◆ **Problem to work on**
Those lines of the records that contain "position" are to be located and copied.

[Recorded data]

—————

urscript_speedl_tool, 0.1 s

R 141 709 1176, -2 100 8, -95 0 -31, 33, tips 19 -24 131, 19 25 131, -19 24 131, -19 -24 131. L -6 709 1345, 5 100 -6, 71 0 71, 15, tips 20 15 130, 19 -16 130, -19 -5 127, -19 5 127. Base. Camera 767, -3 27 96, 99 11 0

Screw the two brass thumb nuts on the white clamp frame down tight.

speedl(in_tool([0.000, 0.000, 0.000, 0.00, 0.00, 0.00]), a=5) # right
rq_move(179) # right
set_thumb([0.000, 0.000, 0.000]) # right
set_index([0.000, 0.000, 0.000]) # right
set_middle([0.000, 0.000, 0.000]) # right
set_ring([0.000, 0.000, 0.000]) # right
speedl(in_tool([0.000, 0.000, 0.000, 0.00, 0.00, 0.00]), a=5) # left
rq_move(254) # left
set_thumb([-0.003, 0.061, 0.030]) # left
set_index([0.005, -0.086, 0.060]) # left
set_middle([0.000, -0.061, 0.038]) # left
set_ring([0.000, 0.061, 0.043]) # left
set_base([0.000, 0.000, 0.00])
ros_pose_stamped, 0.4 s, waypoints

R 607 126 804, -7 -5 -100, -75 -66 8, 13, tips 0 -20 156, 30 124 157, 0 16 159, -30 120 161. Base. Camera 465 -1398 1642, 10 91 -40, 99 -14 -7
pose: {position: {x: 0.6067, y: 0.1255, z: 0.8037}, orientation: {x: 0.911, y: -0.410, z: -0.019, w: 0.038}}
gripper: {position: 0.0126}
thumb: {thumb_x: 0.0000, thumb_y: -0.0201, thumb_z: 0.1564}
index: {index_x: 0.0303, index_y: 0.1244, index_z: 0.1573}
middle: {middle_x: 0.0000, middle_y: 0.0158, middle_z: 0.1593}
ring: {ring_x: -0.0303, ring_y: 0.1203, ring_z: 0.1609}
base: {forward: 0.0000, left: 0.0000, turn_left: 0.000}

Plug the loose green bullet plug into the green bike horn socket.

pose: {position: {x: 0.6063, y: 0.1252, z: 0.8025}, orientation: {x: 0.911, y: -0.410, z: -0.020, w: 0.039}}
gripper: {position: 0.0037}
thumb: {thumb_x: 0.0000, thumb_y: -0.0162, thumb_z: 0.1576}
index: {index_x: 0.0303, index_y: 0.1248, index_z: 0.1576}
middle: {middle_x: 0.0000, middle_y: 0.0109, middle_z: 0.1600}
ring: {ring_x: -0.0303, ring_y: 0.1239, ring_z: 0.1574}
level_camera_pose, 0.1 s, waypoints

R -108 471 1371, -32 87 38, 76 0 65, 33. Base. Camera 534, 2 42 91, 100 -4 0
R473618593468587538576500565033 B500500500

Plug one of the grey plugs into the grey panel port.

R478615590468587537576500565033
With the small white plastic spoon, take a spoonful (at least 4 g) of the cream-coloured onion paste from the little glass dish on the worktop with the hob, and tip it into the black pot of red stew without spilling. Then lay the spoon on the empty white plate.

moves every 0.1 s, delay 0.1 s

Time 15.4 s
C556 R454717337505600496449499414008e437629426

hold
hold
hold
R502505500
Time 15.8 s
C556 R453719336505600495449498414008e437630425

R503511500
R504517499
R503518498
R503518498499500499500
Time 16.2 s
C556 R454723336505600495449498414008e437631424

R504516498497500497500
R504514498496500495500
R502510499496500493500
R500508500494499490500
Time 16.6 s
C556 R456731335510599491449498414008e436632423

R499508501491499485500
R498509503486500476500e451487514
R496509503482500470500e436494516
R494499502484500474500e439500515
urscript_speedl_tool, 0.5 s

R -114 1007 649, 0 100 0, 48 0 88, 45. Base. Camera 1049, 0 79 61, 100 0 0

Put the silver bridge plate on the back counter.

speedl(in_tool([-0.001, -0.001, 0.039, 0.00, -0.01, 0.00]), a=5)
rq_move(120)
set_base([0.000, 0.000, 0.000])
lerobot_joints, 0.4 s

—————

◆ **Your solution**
pose: {position: {x: 0.6067, y: 0.1255, z: 0.8037}, orientation: {x: 0.911, y: -0.410, z: -0.019, w: 0.038}}
gripper: {position: 0.0126}
pose: {position: {x: 0.6063, y: 0.1252, z: 0.8025}, orientation: {x: 0.911, y: -0.410, z: -0.020, w: 0.039}}
gripper: {position: 0.0037}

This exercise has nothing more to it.